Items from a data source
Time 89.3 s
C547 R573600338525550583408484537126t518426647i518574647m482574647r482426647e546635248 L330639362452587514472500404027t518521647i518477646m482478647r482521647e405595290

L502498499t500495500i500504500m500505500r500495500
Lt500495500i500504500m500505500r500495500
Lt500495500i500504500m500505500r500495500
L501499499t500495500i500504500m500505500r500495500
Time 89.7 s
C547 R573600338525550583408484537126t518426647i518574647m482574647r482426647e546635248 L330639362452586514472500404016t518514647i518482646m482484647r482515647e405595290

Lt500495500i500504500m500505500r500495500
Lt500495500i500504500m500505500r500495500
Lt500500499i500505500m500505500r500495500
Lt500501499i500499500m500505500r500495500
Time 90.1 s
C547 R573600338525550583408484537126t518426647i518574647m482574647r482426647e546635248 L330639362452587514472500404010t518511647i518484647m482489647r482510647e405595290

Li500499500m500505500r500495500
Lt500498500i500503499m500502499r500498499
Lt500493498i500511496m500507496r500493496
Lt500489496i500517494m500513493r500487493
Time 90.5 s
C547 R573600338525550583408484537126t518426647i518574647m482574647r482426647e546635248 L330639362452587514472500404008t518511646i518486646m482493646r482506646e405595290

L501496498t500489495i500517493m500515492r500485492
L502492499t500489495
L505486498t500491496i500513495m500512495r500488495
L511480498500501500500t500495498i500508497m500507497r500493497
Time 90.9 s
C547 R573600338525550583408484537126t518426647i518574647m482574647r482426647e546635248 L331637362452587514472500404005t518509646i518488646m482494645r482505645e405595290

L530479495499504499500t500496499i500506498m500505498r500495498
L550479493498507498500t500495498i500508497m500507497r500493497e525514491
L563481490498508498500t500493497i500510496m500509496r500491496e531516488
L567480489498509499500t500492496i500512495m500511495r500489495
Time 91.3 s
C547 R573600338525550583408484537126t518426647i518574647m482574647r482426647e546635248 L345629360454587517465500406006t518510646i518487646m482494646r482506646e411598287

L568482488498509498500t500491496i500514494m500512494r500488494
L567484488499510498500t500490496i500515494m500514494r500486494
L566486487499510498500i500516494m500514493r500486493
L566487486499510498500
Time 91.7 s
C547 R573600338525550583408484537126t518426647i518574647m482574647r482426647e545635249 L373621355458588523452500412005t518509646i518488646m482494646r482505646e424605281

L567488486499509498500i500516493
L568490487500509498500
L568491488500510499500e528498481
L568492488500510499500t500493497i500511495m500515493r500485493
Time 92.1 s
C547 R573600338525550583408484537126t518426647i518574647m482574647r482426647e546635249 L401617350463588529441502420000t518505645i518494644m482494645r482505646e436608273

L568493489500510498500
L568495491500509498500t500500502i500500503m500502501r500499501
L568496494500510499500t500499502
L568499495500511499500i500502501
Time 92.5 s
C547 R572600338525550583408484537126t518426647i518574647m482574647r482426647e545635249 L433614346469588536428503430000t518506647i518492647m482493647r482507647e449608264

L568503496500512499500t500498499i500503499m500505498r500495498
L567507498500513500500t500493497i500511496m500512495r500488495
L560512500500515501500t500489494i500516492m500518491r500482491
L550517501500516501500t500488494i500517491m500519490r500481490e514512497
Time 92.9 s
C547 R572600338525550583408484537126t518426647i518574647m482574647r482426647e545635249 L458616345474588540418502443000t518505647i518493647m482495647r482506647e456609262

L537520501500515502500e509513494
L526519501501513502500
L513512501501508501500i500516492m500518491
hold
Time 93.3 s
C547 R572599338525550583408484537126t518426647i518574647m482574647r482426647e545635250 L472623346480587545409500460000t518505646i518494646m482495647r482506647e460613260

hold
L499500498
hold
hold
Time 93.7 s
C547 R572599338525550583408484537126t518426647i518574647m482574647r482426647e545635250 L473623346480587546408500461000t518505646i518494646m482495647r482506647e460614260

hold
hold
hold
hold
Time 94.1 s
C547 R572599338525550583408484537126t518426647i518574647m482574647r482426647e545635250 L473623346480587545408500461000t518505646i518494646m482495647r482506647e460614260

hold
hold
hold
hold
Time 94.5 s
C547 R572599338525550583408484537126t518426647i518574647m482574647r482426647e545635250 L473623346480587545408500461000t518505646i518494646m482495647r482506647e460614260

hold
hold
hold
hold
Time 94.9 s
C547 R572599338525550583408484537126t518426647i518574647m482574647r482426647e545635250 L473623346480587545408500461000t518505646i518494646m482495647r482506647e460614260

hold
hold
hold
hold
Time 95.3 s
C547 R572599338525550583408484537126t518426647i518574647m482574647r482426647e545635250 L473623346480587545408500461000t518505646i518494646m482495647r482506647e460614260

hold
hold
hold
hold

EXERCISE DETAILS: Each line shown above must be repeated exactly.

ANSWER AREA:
Time 89.3 s
C547 R573600338525550583408484537126t518426647i518574647m482574647r482426647e546635248 L330639362452587514472500404027t518521647i518477646m482478647r482521647e405595290

L502498499t500495500i500504500m500505500r500495500
Lt500495500i500504500m500505500r500495500
Lt500495500i500504500m500505500r500495500
L501499499t500495500i500504500m500505500r500495500
Time 89.7 s
C547 R573600338525550583408484537126t518426647i518574647m482574647r482426647e546635248 L330639362452586514472500404016t518514647i518482646m482484647r482515647e405595290

Lt500495500i500504500m500505500r500495500
Lt500495500i500504500m500505500r500495500
Lt500500499i500505500m500505500r500495500
Lt500501499i500499500m500505500r500495500
Time 90.1 s
C547 R573600338525550583408484537126t518426647i518574647m482574647r482426647e546635248 L330639362452587514472500404010t518511647i518484647m482489647r482510647e405595290

Li500499500m500505500r500495500
Lt500498500i500503499m500502499r500498499
Lt500493498i500511496m500507496r500493496
Lt500489496i500517494m500513493r500487493
Time 90.5 s
C547 R573600338525550583408484537126t518426647i518574647m482574647r482426647e546635248 L330639362452587514472500404008t518511646i518486646m482493646r482506646e405595290

L501496498t500489495i500517493m500515492r500485492
L502492499t500489495
L505486498t500491496i500513495m500512495r500488495
L511480498500501500500t500495498i500508497m500507497r500493497
Time 90.9 s
C547 R573600338525550583408484537126t518426647i518574647m482574647r482426647e546635248 L331637362452587514472500404005t518509646i518488646m482494645r482505645e405595290

L530479495499504499500t500496499i500506498m500505498r500495498
L550479493498507498500t500495498i500508497m500507497r500493497e525514491
L563481490498508498500t500493497i500510496m500509496r500491496e531516488
L567480489498509499500t500492496i500512495m500511495r500489495
Time 91.3 s
C547 R573600338525550583408484537126t518426647i518574647m482574647r482426647e546635248 L345629360454587517465500406006t518510646i518487646m482494646r482506646e411598287

L568482488498509498500t500491496i500514494m500512494r500488494
L567484488499510498500t500490496i500515494m500514494r500486494
L566486487499510498500i500516494m500514493r500486493
L566487486499510498500
Time 91.7 s
C547 R573600338525550583408484537126t518426647i518574647m482574647r482426647e545635249 L373621355458588523452500412005t518509646i518488646m482494646r482505646e424605281

L567488486499509498500i500516493
L568490487500509498500
L568491488500510499500e528498481
L568492488500510499500t500493497i500511495m500515493r500485493
Time 92.1 s
C547 R573600338525550583408484537126t518426647i518574647m482574647r482426647e546635249 L401617350463588529441502420000t518505645i518494644m482494645r482505646e436608273

L568493489500510498500
L568495491500509498500t500500502i500500503m500502501r500499501
L568496494500510499500t500499502
L568499495500511499500i500502501
Time 92.5 s
C547 R572600338525550583408484537126t518426647i518574647m482574647r482426647e545635249 L433614346469588536428503430000t518506647i518492647m482493647r482507647e449608264

L568503496500512499500t500498499i500503499m500505498r500495498
L567507498500513500500t500493497i500511496m500512495r500488495
L560512500500515501500t500489494i500516492m500518491r500482491
L550517501500516501500t500488494i500517491m500519490r500481490e514512497
Time 92.9 s
C547 R572600338525550583408484537126t518426647i518574647m482574647r482426647e545635249 L458616345474588540418502443000t518505647i518493647m482495647r482506647e456609262

L537520501500515502500e509513494
L526519501501513502500
L513512501501508501500i500516492m500518491
hold
Time 93.3 s
C547 R572599338525550583408484537126t518426647i518574647m482574647r482426647e545635250 L472623346480587545409500460000t518505646i518494646m482495647r482506647e460613260

hold
L499500498
hold
hold
Time 93.7 s
C547 R572599338525550583408484537126t518426647i518574647m482574647r482426647e545635250 L473623346480587546408500461000t518505646i518494646m482495647r482506647e460614260

hold
hold
hold
hold
Time 94.1 s
C547 R572599338525550583408484537126t518426647i518574647m482574647r482426647e545635250 L473623346480587545408500461000t518505646i518494646m482495647r482506647e460614260

hold
hold
hold
hold
Time 94.5 s
C547 R572599338525550583408484537126t518426647i518574647m482574647r482426647e545635250 L473623346480587545408500461000t518505646i518494646m482495647r482506647e460614260

hold
hold
hold
hold
Time 94.9 s
C547 R572599338525550583408484537126t518426647i518574647m482574647r482426647e545635250 L473623346480587545408500461000t518505646i518494646m482495647r482506647e460614260

hold
hold
hold
hold
Time 95.3 s
C547 R572599338525550583408484537126t518426647i518574647m482574647r482426647e545635250 L473623346480587545408500461000t518505646i518494646m482495647r482506647e460614260

hold
hold
hold
hold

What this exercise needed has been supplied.